保険は、加入早々に保険事故に遭えば、わずかしか保険料を払っていなくても、ばく大な保険金を手にする事になります。逆に、いつまでも保険事故がないと、保険金はもらえず終いです。
生命保険の多くが貯蓄性を歌い文句にしているために勘違いしがちなのですが、本来は「予想外に保険事故が少なかった」「予想以上に運用益が出てしまった」と言う理由で、余った保険料を返す(掛け捨てにはしない)サービスが、いつしか変形して貯蓄性を持ってしまったに過ぎません。現在では客引きのために貯蓄性を前面に出すべく、余分に保険料を取る様になってしまっています。保険料が積もって貯蓄代わりになると言うのは、本来の保険の姿ではないのです。
ズバリ「お金を出して安心を買う」、これがが保険なんですね。
年金の場合、特に老齢年金は、よっぽどの事がない限りほとんどの人が受け取る事が出来ます。
しかし公的年金は基本的に掛け捨てで貯蓄性がないので、元を取る前に早死にしても差額は出ません。最悪の場合、年金がもらえる年齢になる前に死んでしまうと、一銭ももらえないのです。(民間の年金保険だと「10年保証」等と称して、保証された分の差額が支払われます)
逆に、公的年金では、どれだけ長生きしても死ぬまで年金をもらい続ける事が出来ます。(民間の年金保険にも終身年金な商品がありますが、保険料がかなり割高です)

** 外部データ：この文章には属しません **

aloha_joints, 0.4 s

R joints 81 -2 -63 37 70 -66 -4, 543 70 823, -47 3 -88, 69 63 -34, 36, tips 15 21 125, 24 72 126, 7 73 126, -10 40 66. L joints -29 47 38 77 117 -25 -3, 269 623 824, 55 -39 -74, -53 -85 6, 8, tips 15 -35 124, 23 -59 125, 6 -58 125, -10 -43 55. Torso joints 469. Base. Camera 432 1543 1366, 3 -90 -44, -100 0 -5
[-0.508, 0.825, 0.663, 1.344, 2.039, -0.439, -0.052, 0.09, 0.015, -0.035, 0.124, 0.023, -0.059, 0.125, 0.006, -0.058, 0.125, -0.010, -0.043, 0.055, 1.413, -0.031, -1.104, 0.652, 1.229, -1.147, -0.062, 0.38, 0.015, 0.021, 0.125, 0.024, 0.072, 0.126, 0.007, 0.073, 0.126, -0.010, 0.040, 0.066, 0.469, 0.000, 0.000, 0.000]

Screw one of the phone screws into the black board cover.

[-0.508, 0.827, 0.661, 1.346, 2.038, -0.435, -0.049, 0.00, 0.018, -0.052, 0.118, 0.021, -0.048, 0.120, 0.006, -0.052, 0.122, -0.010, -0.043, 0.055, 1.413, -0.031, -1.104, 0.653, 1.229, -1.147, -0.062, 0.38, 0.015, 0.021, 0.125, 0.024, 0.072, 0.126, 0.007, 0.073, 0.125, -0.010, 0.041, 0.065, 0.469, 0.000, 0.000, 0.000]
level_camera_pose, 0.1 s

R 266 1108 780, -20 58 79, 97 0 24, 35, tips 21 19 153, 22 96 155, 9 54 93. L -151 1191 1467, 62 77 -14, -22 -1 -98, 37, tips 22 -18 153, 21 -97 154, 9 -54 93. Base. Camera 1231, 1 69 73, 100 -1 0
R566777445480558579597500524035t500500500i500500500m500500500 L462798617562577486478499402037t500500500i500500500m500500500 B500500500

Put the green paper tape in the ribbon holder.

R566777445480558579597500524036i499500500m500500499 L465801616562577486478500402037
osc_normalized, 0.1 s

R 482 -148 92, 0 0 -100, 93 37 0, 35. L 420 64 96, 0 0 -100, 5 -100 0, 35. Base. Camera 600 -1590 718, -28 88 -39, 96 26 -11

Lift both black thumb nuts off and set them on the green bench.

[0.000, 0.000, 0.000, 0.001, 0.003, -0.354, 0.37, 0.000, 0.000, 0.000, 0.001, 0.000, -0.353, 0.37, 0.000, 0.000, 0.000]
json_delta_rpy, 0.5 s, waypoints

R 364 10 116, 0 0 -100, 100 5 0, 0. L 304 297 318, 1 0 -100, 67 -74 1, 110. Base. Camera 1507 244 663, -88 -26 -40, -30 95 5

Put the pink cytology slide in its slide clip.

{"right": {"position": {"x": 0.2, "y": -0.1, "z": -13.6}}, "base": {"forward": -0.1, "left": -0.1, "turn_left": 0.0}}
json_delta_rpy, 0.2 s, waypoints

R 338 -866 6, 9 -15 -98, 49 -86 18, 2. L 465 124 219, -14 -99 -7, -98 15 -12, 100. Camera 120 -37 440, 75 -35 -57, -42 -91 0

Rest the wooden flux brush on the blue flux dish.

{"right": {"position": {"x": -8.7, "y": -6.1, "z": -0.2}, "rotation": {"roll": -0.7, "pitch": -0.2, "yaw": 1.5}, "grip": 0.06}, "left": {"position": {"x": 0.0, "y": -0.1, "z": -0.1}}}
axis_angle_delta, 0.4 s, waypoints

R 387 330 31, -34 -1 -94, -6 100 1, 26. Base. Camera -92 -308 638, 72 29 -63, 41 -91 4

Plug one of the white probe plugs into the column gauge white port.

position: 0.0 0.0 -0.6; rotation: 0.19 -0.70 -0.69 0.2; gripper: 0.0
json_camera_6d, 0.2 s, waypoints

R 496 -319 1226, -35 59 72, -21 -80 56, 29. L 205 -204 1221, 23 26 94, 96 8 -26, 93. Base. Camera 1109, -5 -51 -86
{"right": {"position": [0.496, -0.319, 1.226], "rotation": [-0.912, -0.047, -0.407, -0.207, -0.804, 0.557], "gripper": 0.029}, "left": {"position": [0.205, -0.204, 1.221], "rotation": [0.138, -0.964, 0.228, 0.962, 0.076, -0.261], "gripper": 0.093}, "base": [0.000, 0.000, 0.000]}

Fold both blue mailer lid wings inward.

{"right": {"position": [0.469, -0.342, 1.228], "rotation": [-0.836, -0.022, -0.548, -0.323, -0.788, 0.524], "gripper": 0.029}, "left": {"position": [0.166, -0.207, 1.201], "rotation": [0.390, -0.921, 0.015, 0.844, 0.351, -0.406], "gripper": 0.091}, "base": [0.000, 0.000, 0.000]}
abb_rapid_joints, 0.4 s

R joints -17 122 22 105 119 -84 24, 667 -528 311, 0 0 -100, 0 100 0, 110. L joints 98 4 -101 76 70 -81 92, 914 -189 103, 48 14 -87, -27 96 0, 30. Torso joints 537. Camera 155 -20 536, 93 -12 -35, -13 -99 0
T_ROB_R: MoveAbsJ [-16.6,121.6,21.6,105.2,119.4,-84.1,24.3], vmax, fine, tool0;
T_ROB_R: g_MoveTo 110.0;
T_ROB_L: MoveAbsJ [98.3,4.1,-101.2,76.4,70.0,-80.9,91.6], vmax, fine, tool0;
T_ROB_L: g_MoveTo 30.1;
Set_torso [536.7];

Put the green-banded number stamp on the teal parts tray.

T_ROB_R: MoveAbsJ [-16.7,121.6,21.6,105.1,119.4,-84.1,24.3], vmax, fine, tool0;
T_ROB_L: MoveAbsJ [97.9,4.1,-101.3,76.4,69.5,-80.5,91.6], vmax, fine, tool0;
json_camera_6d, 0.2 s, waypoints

早死にすると損をする/長生きしても大丈夫、と言う事は、言い換えると「早死にした人が、長生きしている人に仕送りをしてあげる」と言う事になります。これがまさに、一人で抱え込むはずだった老齢リスクを大勢に分散すると言う考え方で、ここには個人単位の損得勘定が入り込む余地がありません。掛け捨てにする事によって、格安な保険料にする事が出来ます。
そして、年金は福祉ではなくて保険なので、保険料を払っていない人には保険金が出ません。
「自動車保険の保険料を払い忘れていたために、事故があってから途方に暮れる」と言う話をよく耳にしますが、これと同じ様に、年金の世界でも保険料の未納に対しては冷酷です。
「老後の事なんか今から考えないよ」と言って保険料を納めていなかった人が、ある日突然障害者になってしまい、年金が支給されずに途方に暮れるケースがとても多く、社会問題にもなっています。
注)過去の全期間のうち未納が1/3未満の人や、過去1年間に未納がゼロの人は、未納があっても救済されます。過去の未納が多い人はくれぐれも滞納しない様に注意して下さい。
得られる補償と、払う保険料を天秤にかけると、公的年金は末恐ろしいほどの掛け得な保険になります。
扱うテーマが「年金」と言う制度と法律に関するものではあるのですが、概念的な部分を取り上げるため、どうしても厳密さや正確さに欠ける傾向にあります。ですから、何かの判断の参考にする場合や手続きを行う時は、必ず別の情報源でも確かめて下さい。このページの記事により損害が発生しても、補償は一切いたしませんので、あらかじめご了承ください。